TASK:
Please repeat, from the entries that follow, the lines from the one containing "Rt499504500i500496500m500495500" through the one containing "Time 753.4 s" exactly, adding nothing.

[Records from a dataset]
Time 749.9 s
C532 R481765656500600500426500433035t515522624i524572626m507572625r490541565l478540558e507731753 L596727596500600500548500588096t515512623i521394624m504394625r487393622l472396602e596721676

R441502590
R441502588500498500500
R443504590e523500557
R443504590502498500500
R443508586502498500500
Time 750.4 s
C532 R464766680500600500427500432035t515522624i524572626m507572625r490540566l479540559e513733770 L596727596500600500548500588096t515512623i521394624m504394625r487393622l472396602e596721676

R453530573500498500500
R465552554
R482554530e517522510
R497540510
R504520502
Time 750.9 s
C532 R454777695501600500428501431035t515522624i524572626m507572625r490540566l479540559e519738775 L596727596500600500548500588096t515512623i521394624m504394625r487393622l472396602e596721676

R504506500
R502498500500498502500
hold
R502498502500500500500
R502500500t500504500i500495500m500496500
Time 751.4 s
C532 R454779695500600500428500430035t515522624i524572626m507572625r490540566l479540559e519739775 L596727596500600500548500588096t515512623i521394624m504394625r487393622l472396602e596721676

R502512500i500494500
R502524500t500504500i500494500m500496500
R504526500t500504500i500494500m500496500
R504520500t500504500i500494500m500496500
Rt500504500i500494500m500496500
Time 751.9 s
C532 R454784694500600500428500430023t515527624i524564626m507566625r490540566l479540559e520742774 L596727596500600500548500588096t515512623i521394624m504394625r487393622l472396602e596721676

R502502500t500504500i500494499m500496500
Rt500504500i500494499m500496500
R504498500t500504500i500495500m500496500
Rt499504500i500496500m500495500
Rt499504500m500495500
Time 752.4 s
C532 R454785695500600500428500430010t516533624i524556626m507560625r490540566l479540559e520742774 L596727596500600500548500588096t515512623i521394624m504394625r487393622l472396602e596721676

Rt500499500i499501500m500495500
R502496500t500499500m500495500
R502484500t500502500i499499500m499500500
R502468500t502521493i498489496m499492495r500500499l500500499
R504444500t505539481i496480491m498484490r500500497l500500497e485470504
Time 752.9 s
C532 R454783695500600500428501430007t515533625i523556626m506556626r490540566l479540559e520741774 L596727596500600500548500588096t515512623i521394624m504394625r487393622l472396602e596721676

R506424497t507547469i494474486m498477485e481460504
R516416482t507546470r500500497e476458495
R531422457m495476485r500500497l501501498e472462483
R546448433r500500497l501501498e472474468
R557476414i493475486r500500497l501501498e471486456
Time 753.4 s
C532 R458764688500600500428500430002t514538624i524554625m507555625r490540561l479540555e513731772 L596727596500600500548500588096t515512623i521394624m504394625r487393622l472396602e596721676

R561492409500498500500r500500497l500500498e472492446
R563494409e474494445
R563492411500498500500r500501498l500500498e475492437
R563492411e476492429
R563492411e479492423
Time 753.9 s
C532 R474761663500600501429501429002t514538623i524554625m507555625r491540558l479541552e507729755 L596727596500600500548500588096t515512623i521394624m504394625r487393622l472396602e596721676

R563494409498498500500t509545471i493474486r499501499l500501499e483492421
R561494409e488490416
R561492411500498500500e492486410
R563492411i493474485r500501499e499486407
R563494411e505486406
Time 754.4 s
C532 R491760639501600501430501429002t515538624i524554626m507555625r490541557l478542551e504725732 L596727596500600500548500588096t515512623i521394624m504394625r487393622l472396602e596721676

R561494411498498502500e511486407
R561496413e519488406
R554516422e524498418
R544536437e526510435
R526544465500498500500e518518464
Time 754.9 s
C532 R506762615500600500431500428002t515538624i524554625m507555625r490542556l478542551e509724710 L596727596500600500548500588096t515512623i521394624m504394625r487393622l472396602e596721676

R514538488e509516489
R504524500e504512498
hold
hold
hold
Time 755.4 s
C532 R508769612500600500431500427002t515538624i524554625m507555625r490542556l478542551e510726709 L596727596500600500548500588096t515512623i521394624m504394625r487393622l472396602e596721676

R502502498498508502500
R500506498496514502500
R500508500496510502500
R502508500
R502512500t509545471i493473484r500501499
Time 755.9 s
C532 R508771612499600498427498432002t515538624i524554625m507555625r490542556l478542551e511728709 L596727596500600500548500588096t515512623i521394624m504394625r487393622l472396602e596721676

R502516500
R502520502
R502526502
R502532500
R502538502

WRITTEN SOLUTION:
Rt499504500i500496500m500495500
Rt499504500m500495500
Time 752.4 s
C532 R454785695500600500428500430010t516533624i524556626m507560625r490540566l479540559e520742774 L596727596500600500548500588096t515512623i521394624m504394625r487393622l472396602e596721676

Rt500499500i499501500m500495500
R502496500t500499500m500495500
R502484500t500502500i499499500m499500500
R502468500t502521493i498489496m499492495r500500499l500500499
R504444500t505539481i496480491m498484490r500500497l500500497e485470504
Time 752.9 s
C532 R454783695500600500428501430007t515533625i523556626m506556626r490540566l479540559e520741774 L596727596500600500548500588096t515512623i521394624m504394625r487393622l472396602e596721676

R506424497t507547469i494474486m498477485e481460504
R516416482t507546470r500500497e476458495
R531422457m495476485r500500497l501501498e472462483
R546448433r500500497l501501498e472474468
R557476414i493475486r500500497l501501498e471486456
Time 753.4 s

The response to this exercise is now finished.